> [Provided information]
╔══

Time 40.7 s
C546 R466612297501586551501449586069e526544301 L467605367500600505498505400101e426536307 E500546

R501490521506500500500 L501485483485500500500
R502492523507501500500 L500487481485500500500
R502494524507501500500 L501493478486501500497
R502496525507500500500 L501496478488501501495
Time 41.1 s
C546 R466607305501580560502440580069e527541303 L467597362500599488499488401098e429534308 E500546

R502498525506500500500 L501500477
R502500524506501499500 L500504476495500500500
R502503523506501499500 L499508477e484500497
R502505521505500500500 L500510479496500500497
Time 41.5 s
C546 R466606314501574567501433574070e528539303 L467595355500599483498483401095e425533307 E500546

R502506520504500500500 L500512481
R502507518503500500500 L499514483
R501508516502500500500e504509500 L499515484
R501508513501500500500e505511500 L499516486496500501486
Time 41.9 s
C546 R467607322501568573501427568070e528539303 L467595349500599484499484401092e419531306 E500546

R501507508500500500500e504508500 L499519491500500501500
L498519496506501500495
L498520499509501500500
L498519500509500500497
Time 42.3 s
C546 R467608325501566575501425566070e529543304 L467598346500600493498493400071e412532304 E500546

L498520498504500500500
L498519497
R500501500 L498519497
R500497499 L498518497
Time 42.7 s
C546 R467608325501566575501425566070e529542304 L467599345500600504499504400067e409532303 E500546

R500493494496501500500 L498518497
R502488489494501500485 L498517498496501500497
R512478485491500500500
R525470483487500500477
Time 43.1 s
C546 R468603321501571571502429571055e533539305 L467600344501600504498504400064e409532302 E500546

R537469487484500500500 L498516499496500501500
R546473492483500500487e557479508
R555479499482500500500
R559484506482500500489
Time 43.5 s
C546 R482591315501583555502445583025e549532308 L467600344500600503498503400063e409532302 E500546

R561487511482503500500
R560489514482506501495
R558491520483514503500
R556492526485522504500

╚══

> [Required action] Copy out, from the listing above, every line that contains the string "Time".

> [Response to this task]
Time 40.7 s
Time 41.1 s
Time 41.5 s
Time 41.9 s
Time 42.3 s
Time 42.7 s
Time 43.1 s
Time 43.5 s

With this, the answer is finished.